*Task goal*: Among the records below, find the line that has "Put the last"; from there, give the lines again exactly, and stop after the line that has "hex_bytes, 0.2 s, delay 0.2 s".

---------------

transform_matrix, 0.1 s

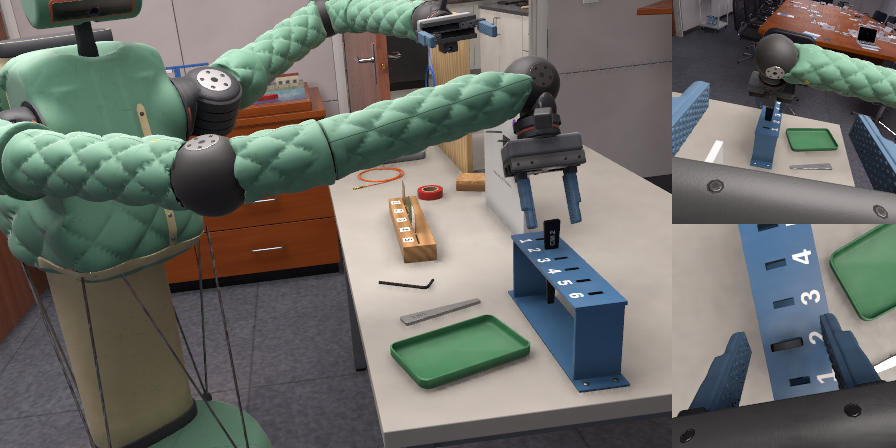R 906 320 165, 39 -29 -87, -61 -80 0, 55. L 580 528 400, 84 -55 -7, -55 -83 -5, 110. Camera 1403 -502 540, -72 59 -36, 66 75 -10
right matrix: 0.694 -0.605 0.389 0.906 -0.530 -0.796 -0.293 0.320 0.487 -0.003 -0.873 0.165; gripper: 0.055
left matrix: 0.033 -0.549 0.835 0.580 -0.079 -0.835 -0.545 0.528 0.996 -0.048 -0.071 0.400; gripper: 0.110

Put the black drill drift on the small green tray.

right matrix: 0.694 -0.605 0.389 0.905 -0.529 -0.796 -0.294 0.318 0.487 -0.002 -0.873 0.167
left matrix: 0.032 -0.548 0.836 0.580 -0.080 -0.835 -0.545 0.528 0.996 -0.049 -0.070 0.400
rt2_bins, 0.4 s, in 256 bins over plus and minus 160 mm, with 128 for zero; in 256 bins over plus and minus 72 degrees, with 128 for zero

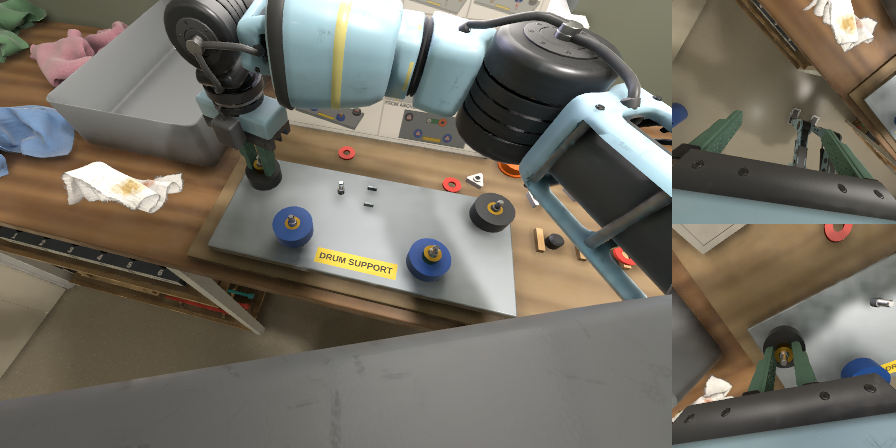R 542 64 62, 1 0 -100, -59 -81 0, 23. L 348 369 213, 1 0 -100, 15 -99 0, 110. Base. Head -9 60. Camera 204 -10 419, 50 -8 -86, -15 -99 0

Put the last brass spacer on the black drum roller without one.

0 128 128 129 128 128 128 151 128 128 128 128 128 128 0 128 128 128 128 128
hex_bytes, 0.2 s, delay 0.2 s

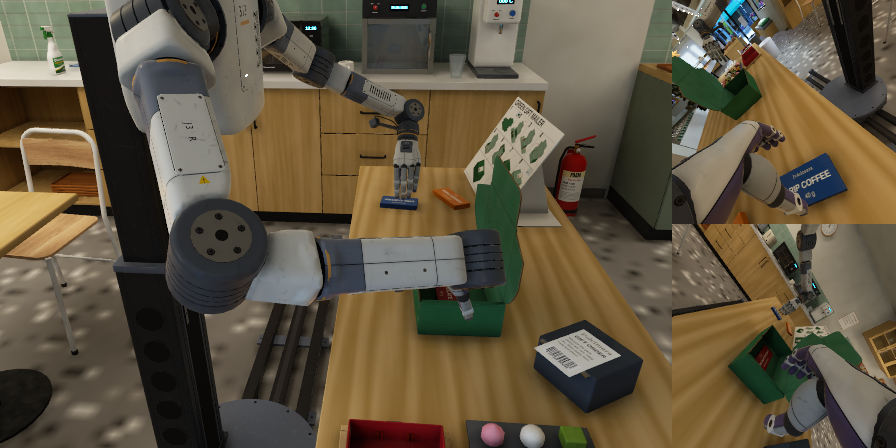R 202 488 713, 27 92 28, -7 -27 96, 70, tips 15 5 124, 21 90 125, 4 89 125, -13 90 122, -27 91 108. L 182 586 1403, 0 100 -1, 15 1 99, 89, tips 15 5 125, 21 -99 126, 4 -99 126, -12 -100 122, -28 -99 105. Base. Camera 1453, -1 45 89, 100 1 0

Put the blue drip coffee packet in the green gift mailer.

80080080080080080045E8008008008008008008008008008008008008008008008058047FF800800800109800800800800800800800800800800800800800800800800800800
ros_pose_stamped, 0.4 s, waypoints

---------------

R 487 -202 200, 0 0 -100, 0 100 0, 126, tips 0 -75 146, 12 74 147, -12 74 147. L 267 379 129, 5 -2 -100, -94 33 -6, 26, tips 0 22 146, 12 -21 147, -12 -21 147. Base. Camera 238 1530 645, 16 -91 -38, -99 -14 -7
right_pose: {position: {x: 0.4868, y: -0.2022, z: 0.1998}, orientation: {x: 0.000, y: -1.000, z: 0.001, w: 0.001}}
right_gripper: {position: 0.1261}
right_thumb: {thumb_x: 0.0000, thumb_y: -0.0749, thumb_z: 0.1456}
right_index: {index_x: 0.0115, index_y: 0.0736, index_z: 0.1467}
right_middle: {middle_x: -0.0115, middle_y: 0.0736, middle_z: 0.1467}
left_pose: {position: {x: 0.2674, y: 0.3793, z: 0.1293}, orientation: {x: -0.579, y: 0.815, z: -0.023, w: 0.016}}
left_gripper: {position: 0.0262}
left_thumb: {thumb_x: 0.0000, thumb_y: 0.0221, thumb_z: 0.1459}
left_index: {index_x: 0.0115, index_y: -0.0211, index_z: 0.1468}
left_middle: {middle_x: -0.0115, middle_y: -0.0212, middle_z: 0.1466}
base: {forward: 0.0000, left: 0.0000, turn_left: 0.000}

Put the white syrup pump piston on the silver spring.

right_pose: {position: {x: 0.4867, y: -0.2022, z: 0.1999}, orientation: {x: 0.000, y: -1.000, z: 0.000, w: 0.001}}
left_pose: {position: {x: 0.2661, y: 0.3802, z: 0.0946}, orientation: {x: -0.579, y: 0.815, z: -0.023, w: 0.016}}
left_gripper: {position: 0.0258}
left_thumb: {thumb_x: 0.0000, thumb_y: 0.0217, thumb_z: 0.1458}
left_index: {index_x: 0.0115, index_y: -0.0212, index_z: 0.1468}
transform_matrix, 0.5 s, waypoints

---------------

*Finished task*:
Put the last brass spacer on the black drum roller without one.

0 128 128 129 128 128 128 151 128 128 128 128 128 128 0 128 128 128 128 128
hex_bytes, 0.2 s, delay 0.2 s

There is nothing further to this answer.